Author: Cecelia Ahern
First Published: January 1st, 2008 by Harper Collins Publishers Ltd
ISBN: 9780007233687
Genre: Adult Fiction, Contemporary, Romance.
Setting: Dublin, Ireland.
Narrative: Two narrators, both first person.
Reviewer’s rating: 5/5
There are books that take the reader to a path breaking journey, at the end of which, the reader comes out shining; brighter and better than before. They tell you that you should always look at the brighter side of every situation you are in and how beautiful life is, even if everything that you believed in is lost. These
self help books have probably changed the minds of all those people who’d have jumped off the roof had it not been for these books. Thanks for the Memories by Cecelia Ahern is definitely not one of them. It doesn’t change your life or professes that life is the most beautiful thing to have ever happened to mankind. Yet, it makes the reader appreciate it, even if she/he thinks it’s not worth it.

Thanks for the Memories has two parallel stories looking for one common destination. An Irish woman Joyce Conway has just had a heap of disturbed times in her life. She's going through the loss of her unborn child and a failed marriage. Her miscarriage puts her life in danger because of the loss of so much blood. Add all those sorry faces that she has to face; her life is in a very clear mess.

An American man Justin Hitchcock, who has moved across the country just to be close to his daughter Bea, is recovering from his divorce. He is an art and architecture freak, knows Latin and Italian besides a great knowledge about Renaissance paintings and architecture. He comes to Dublin as a guest lecturer and has to donate his blood just to get in the good books of this gorgeous doctor Sarah. This blood saves Joyce's life when she has the miscarriage. After the blood transfusion, Joyce learns Latin and Italian overnight; apart from the detailed knowledge about the paintings and architecture. The rest is for you to find out!

This is one book that I just didn't want to have an end. The story won’t tell you new things.

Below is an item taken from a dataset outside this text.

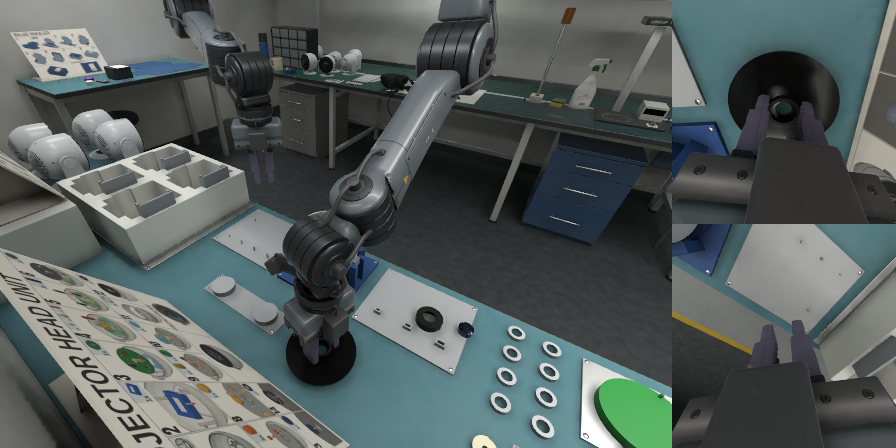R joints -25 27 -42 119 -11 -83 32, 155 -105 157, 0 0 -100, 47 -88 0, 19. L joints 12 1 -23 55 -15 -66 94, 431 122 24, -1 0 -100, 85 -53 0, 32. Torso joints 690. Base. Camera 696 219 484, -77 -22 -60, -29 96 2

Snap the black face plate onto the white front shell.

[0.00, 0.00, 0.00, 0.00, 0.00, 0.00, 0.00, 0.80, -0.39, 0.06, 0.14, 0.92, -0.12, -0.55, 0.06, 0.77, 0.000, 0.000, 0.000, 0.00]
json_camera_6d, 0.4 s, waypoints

It won’t leave you with an ‘eyes-popping and jaw-dropping’ face of a newly recognized profound revelation. It is an amazing story which would make you laugh and smile through the tears. The best character of the book is Joyce’s 75 year old father, whom you’d love so much that you’d want to rip him out of the paperback and hug him tight! He’d make you laugh your hearts out! This fiction, ironically, will help you a great deal in going through the reality and not to forget, a better understanding of life and death and everything in between!

So, happy reading and carry a pencil to mark the beautiful sentences you’d find every now and then that I’m sure you’d want to remember for a long, long time.